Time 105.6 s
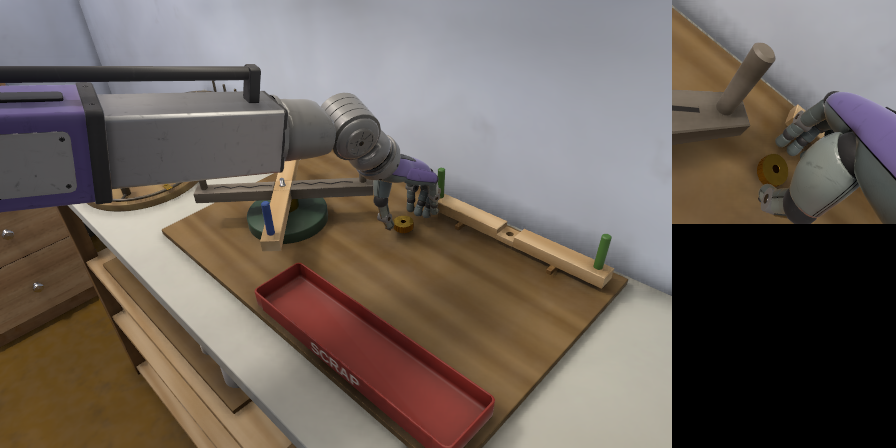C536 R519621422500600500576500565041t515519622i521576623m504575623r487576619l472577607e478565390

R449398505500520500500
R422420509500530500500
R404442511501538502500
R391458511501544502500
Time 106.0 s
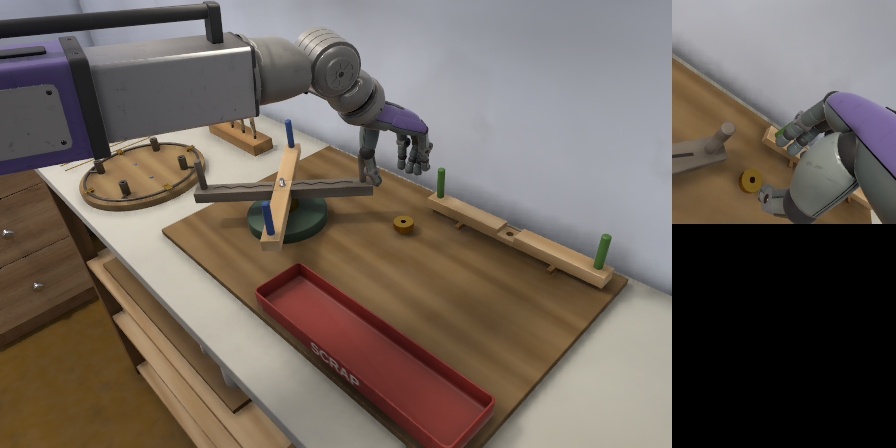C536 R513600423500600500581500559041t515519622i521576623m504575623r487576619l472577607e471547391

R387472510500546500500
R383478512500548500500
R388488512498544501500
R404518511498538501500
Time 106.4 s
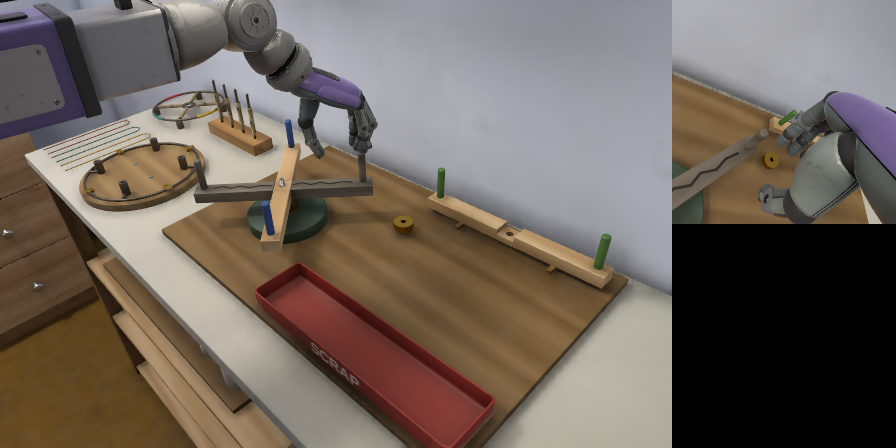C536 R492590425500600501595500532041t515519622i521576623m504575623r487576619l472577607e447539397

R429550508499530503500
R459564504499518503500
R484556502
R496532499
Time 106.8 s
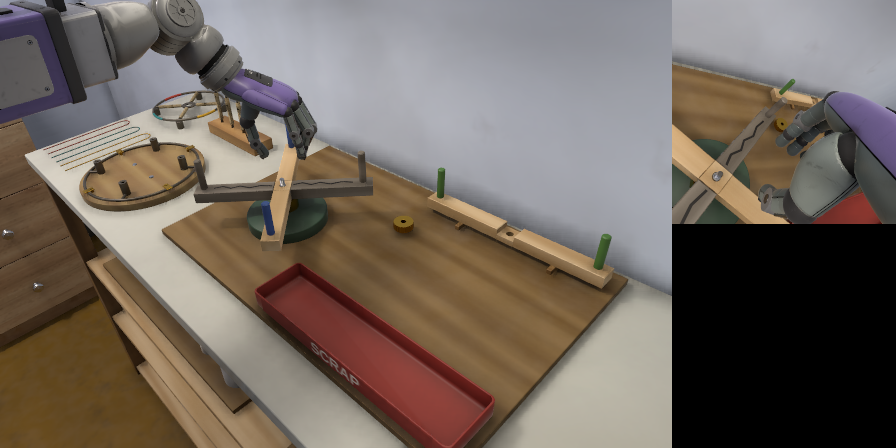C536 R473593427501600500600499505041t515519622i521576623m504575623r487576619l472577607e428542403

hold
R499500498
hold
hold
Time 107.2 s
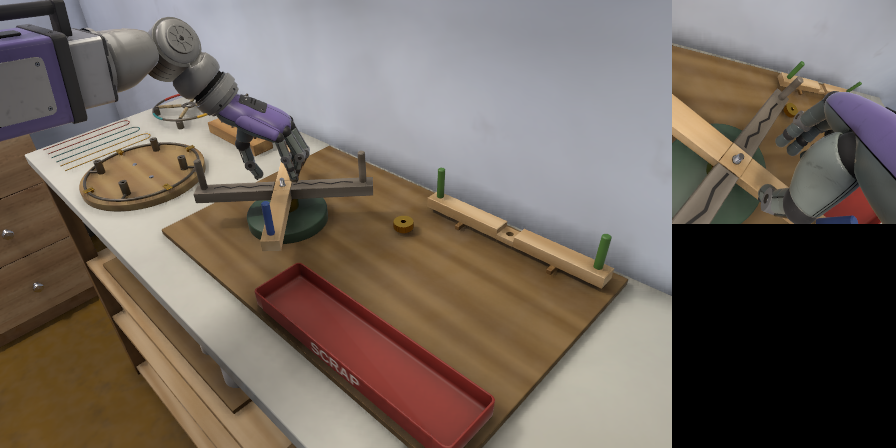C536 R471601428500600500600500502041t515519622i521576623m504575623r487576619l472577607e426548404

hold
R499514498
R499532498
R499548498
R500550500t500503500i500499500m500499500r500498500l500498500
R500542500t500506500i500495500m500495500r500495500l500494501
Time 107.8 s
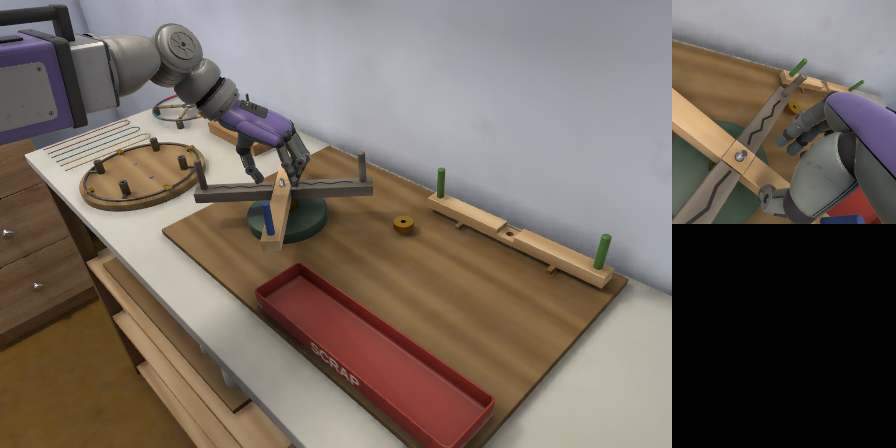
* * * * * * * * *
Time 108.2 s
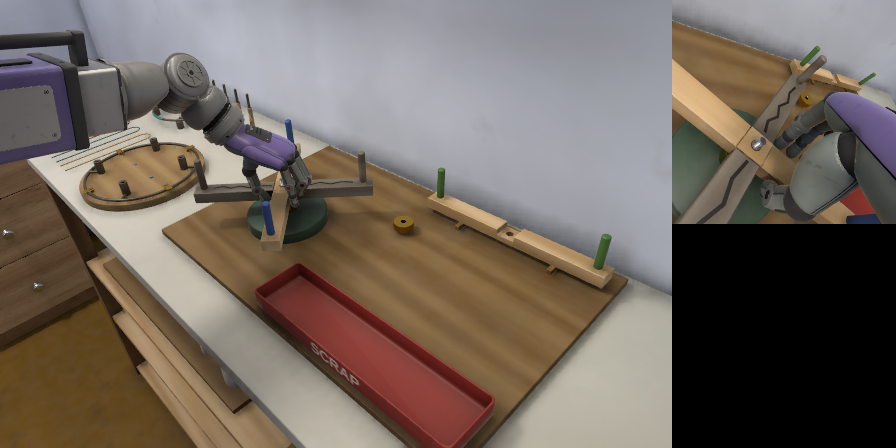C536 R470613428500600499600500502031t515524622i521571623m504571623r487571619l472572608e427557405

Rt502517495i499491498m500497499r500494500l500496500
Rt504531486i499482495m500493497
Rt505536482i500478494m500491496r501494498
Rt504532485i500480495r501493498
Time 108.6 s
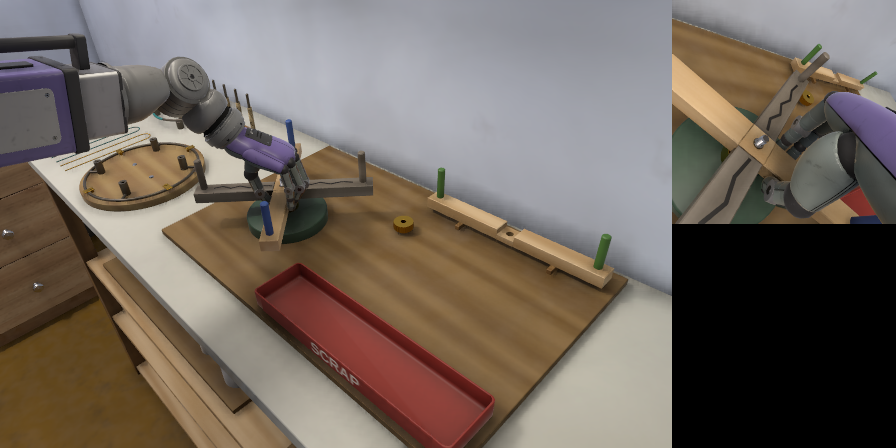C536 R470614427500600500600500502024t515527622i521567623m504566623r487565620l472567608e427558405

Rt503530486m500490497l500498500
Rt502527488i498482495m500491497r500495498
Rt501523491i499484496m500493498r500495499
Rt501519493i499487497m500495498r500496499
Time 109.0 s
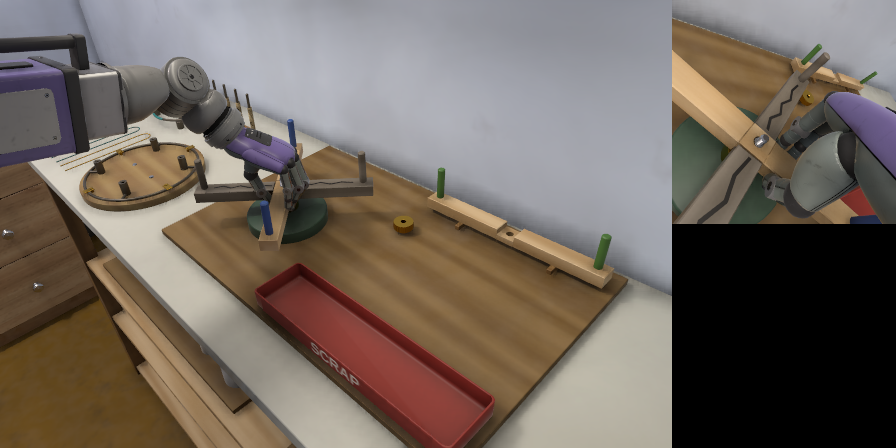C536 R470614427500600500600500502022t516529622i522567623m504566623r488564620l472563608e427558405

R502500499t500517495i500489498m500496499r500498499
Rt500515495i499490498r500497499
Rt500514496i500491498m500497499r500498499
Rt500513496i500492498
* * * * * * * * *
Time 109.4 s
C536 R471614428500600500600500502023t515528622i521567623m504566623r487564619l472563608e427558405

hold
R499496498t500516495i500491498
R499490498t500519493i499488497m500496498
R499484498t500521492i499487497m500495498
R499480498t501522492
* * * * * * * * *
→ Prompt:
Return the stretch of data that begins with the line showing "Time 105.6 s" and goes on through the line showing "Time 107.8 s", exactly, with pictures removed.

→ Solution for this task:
Time 105.6 s
C536 R519621422500600500576500565041t515519622i521576623m504575623r487576619l472577607e478565390

R449398505500520500500
R422420509500530500500
R404442511501538502500
R391458511501544502500
Time 106.0 s
C536 R513600423500600500581500559041t515519622i521576623m504575623r487576619l472577607e471547391

R387472510500546500500
R383478512500548500500
R388488512498544501500
R404518511498538501500
Time 106.4 s
C536 R492590425500600501595500532041t515519622i521576623m504575623r487576619l472577607e447539397

R429550508499530503500
R459564504499518503500
R484556502
R496532499
Time 106.8 s
C536 R473593427501600500600499505041t515519622i521576623m504575623r487576619l472577607e428542403

hold
R499500498
hold
hold
Time 107.2 s
C536 R471601428500600500600500502041t515519622i521576623m504575623r487576619l472577607e426548404

hold
R499514498
R499532498
R499548498
R500550500t500503500i500499500m500499500r500498500l500498500
R500542500t500506500i500495500m500495500r500495500l500494501
Time 107.8 s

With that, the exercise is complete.